卵を食べた際に呼吸困難や血圧低下などの重いアレルギー症状を起こしたことがある方や、過去のワクチン接種後に強いアレルギー症状があった方は、接種前にご相談ください。
お子様への事前説明をお願いします
接種することを直前まで知らせないよりも、事前に年齢に合った言葉で説明しておくことで、お子様の不安や痛みを軽減できると言われています。
前日までに、
「病気にかかりにくくするためのワクチンをするよ」
「少しチクッとするけれど、すぐに終わるよ」
などと伝えてからご来院ください。
ご家庭で腕を出す練習や、接種時の姿勢を確認しておくこともおすすめします。
また、接種を終えたらたくさん褒めてあげて下さい。次回以降の自信にもなります。
ワクチン自体は痛い体験ですが、病気に対してのとても有効な対策です。
他のワクチンとの接種間隔
インフルエンザワクチンは、他の定期接種ワクチンと間隔を空けずに接種できます。
同じ日に複数のワクチンを接種することも可能です。発熱など副反応の頻度も変わりません。

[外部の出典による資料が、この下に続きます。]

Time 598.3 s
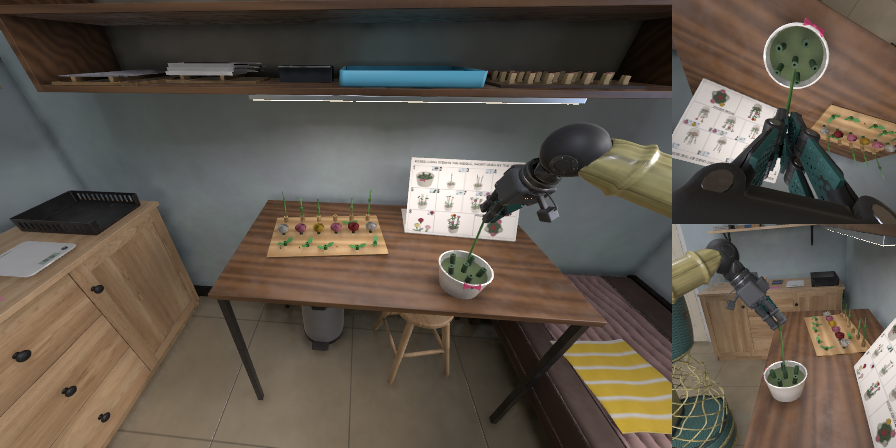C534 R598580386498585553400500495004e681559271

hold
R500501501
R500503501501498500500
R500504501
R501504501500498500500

同時接種をご希望の場合は、土曜日の専用時間ではなく、通常の予防接種枠をご予約ください。
1月の2回目接種について
ワクチンの在庫管理上、1月に2回目の接種を行うのは、原則として、12月までに当院で1回目を接種した方に限ります。
2回接種を希望される方は、できるだけ12月までに1回目をお済ませください。